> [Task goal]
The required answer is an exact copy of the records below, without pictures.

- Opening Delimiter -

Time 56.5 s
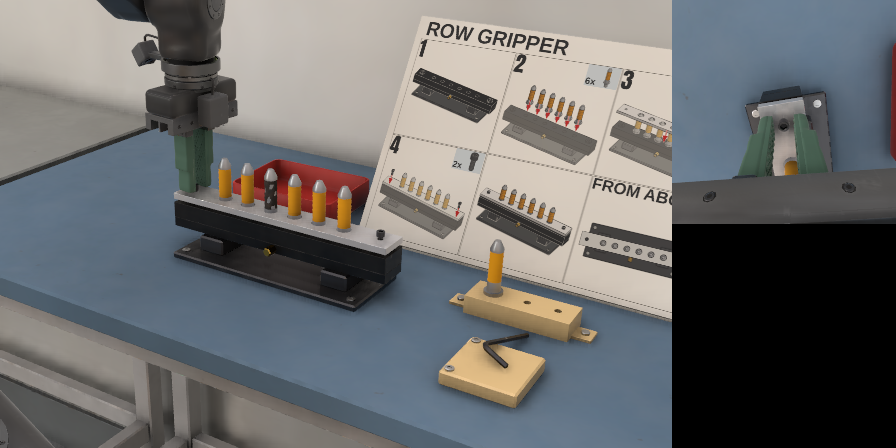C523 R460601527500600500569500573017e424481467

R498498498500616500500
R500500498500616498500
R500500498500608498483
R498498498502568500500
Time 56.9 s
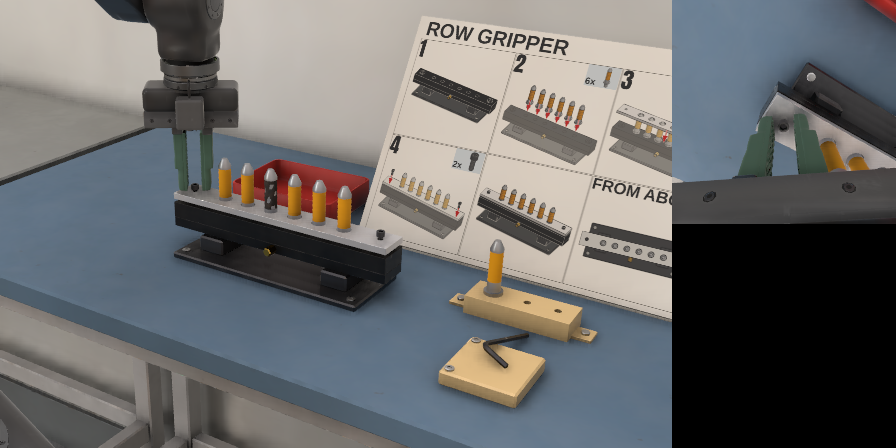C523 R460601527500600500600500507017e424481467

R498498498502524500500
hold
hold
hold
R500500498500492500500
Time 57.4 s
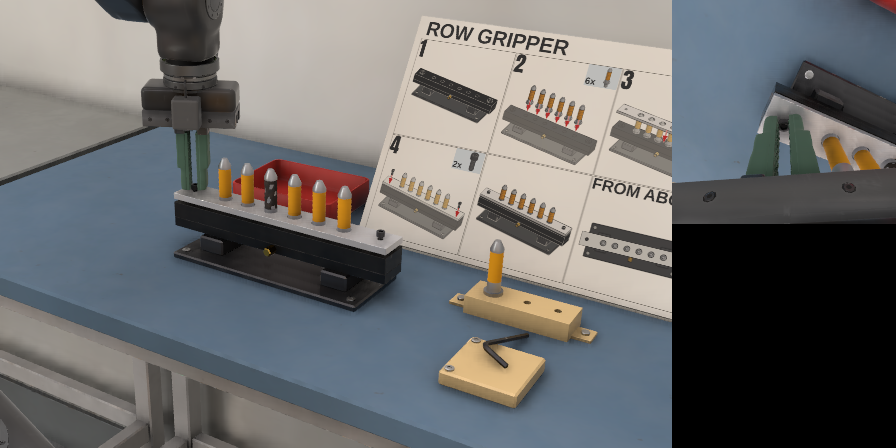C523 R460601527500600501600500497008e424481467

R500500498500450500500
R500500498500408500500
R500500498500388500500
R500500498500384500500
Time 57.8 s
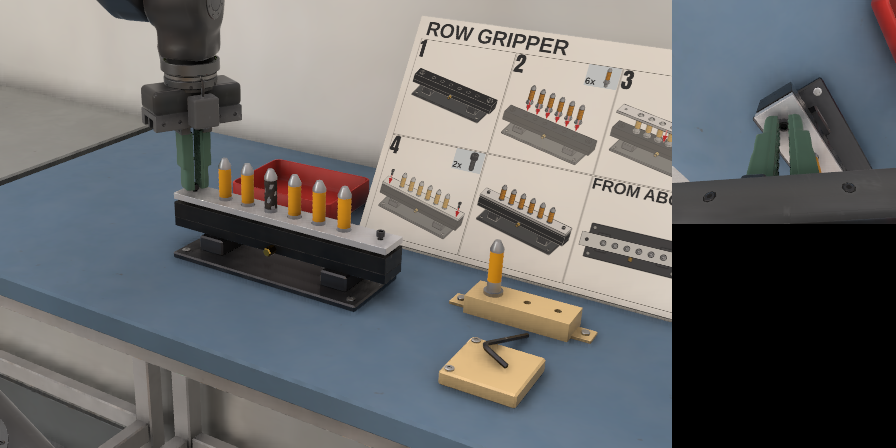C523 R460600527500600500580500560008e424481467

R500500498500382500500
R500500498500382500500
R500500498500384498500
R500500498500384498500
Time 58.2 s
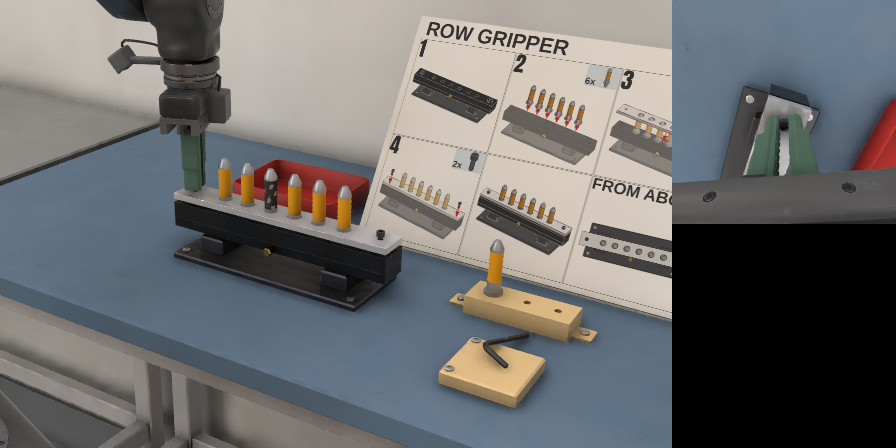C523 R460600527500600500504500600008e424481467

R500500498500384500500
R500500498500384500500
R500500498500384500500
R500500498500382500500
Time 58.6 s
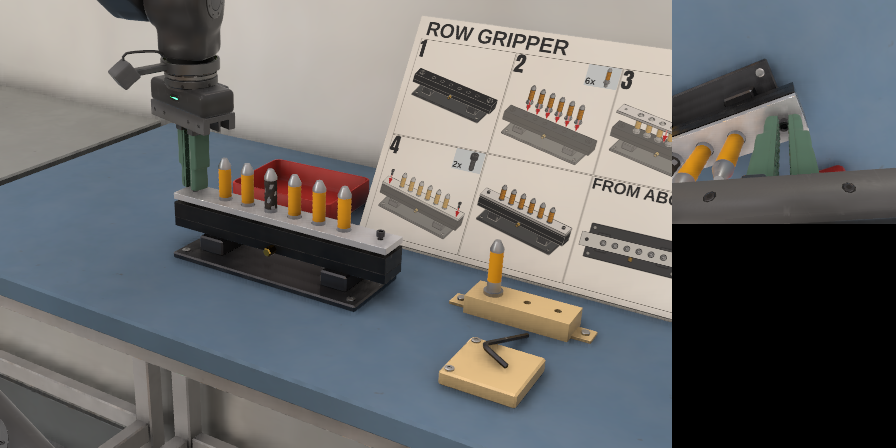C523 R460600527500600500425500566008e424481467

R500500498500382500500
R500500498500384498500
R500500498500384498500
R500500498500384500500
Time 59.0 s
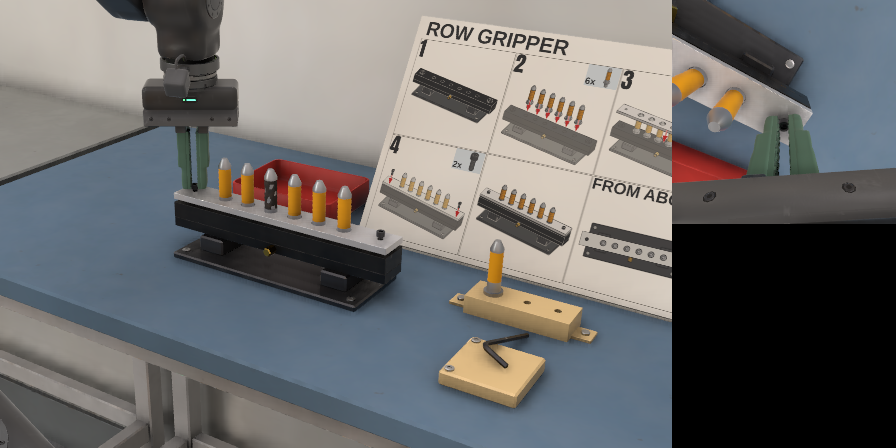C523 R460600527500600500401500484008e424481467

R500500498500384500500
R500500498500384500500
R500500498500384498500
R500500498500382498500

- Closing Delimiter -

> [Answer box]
Time 56.5 s
C523 R460601527500600500569500573017e424481467

R498498498500616500500
R500500498500616498500
R500500498500608498483
R498498498502568500500
Time 56.9 s
C523 R460601527500600500600500507017e424481467

R498498498502524500500
hold
hold
hold
R500500498500492500500
Time 57.4 s
C523 R460601527500600501600500497008e424481467

R500500498500450500500
R500500498500408500500
R500500498500388500500
R500500498500384500500
Time 57.8 s
C523 R460600527500600500580500560008e424481467

R500500498500382500500
R500500498500382500500
R500500498500384498500
R500500498500384498500
Time 58.2 s
C523 R460600527500600500504500600008e424481467

R500500498500384500500
R500500498500384500500
R500500498500384500500
R500500498500382500500
Time 58.6 s
C523 R460600527500600500425500566008e424481467

R500500498500382500500
R500500498500384498500
R500500498500384498500
R500500498500384500500
Time 59.0 s
C523 R460600527500600500401500484008e424481467

R500500498500384500500
R500500498500384500500
R500500498500384498500
R500500498500382498500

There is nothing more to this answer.